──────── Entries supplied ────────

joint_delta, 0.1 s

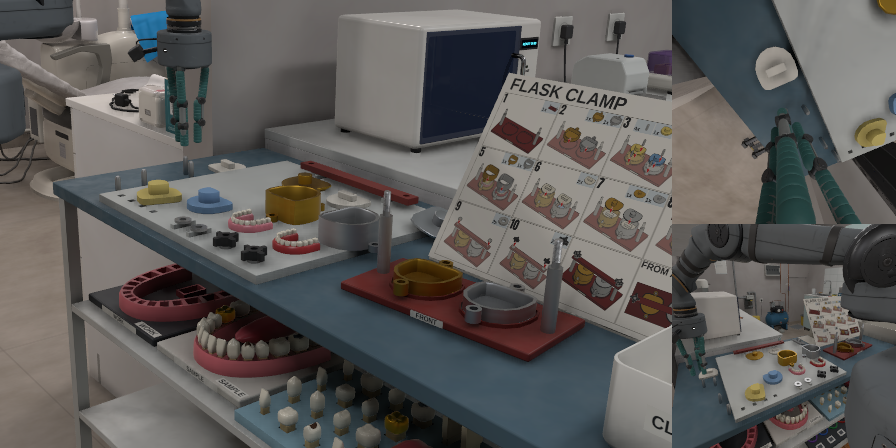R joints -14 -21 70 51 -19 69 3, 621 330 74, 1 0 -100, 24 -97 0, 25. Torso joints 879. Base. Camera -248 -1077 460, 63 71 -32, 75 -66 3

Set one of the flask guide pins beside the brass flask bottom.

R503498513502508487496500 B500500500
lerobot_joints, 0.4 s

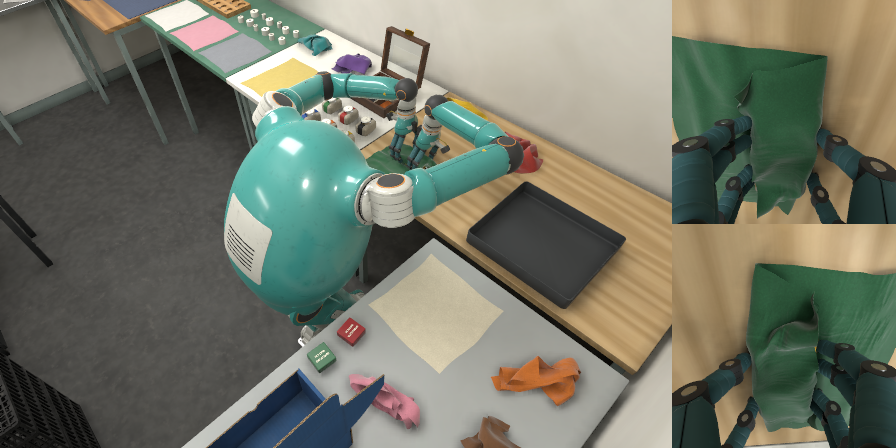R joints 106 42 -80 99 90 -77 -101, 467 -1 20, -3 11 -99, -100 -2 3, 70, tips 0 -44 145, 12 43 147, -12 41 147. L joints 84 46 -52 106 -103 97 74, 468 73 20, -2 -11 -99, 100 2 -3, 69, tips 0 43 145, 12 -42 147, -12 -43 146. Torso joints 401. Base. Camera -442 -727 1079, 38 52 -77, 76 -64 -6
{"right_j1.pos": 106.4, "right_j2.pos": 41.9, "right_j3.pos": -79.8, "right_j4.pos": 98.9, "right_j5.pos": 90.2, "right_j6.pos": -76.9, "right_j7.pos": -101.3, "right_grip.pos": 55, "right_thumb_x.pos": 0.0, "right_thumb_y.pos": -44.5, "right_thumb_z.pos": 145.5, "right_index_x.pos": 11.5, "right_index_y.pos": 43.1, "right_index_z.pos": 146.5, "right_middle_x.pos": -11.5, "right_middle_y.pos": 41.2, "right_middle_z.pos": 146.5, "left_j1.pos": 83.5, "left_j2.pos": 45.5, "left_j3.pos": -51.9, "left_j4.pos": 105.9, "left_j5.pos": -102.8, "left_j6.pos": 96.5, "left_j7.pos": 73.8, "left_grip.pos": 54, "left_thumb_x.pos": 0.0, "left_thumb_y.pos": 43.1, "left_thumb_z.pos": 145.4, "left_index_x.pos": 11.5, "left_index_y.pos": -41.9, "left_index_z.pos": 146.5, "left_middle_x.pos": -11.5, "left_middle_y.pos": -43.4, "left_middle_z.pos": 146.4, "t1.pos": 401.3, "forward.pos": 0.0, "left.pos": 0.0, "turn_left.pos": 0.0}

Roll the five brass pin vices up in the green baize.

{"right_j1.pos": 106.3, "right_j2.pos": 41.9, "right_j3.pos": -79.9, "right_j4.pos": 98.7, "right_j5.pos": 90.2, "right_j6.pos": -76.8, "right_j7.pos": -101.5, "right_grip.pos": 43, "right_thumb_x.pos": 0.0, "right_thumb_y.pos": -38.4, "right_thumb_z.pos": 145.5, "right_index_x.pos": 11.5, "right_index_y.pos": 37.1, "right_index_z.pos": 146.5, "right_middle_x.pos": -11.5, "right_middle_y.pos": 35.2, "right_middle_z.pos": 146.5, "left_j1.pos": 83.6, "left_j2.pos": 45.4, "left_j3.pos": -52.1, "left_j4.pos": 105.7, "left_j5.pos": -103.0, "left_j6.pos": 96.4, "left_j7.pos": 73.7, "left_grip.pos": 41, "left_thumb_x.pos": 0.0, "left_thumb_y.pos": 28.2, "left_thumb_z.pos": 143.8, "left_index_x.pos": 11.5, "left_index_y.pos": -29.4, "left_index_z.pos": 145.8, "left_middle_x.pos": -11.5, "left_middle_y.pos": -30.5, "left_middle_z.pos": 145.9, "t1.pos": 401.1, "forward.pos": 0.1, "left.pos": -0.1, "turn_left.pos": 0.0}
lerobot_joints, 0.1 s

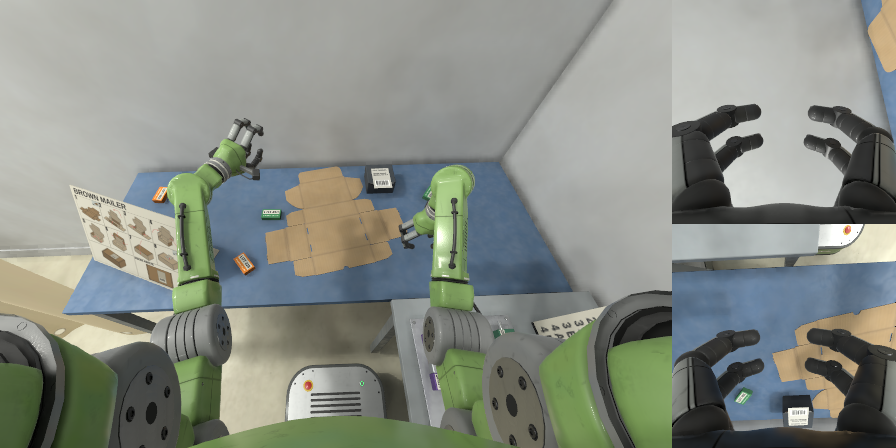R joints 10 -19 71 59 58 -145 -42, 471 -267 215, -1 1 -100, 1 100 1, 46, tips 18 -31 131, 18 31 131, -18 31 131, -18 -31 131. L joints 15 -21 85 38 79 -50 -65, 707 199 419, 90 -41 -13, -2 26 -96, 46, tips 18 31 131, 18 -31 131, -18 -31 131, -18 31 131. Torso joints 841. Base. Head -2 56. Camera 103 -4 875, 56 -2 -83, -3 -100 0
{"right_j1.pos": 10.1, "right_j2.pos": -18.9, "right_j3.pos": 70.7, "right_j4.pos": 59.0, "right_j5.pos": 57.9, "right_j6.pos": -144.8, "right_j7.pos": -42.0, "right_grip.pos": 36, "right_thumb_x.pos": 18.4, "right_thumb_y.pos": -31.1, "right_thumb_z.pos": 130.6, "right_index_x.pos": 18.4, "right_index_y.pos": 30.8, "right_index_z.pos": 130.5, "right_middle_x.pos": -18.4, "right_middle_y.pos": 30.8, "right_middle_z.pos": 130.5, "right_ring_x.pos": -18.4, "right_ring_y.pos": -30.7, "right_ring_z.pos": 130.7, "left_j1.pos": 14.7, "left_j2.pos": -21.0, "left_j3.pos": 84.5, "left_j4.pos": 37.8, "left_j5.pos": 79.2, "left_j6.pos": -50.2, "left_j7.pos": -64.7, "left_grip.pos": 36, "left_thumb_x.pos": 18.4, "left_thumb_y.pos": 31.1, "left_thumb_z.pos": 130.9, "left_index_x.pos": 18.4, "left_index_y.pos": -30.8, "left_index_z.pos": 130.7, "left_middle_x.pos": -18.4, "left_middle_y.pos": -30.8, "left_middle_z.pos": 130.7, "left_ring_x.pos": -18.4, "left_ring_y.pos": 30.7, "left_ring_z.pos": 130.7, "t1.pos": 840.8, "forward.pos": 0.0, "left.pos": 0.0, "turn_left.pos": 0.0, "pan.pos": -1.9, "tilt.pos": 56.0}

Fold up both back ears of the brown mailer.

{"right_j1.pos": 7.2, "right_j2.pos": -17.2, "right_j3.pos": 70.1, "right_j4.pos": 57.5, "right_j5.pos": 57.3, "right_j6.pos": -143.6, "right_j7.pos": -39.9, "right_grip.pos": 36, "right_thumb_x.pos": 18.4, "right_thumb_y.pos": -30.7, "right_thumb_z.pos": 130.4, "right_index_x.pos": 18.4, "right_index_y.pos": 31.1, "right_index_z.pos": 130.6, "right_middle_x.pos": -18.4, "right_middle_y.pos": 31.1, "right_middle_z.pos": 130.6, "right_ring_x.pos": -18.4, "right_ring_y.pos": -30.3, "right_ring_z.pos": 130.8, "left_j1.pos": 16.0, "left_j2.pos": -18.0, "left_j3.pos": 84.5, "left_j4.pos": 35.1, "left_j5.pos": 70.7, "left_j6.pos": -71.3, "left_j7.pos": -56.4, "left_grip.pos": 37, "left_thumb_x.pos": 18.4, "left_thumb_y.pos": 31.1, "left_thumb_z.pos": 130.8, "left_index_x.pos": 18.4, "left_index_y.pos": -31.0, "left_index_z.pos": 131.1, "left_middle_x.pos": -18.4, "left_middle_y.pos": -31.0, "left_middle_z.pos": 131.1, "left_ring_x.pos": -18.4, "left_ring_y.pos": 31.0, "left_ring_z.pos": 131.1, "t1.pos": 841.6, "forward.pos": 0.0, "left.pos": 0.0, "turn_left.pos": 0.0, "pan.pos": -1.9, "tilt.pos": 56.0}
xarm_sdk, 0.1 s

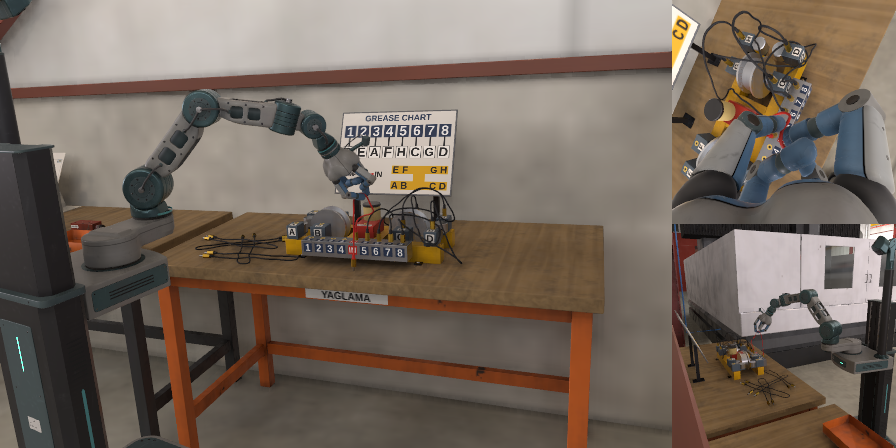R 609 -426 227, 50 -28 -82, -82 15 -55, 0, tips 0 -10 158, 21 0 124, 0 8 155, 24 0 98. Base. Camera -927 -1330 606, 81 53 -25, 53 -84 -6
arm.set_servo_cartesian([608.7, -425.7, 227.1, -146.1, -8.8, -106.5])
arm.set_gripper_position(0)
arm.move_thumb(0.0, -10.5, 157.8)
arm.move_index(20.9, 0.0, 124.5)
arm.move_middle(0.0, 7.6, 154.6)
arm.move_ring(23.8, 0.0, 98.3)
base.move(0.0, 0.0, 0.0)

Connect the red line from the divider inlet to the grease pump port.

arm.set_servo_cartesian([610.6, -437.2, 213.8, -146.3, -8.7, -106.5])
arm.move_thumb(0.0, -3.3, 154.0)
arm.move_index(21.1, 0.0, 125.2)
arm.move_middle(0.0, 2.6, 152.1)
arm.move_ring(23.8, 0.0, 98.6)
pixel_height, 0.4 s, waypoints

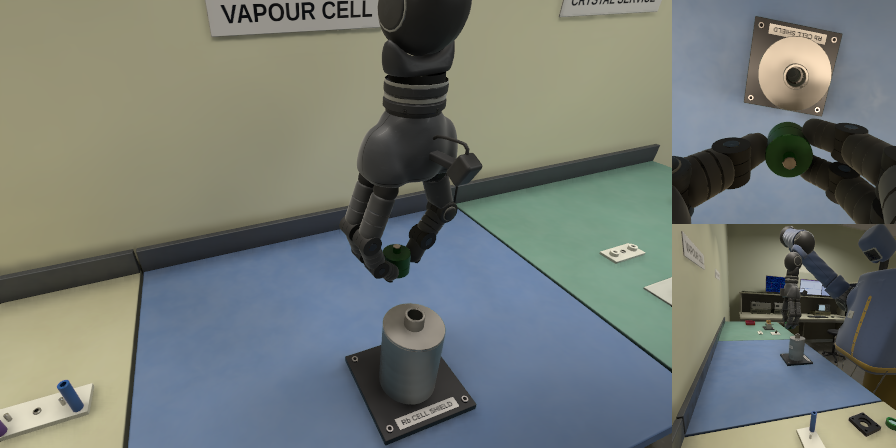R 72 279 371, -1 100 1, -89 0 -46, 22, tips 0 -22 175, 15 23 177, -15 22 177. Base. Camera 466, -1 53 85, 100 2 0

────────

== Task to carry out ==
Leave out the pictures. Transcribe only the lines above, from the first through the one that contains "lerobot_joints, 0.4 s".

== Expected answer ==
joint_delta, 0.1 s

R joints -14 -21 70 51 -19 69 3, 621 330 74, 1 0 -100, 24 -97 0, 25. Torso joints 879. Base. Camera -248 -1077 460, 63 71 -32, 75 -66 3

Set one of the flask guide pins beside the brass flask bottom.

R503498513502508487496500 B500500500
lerobot_joints, 0.4 s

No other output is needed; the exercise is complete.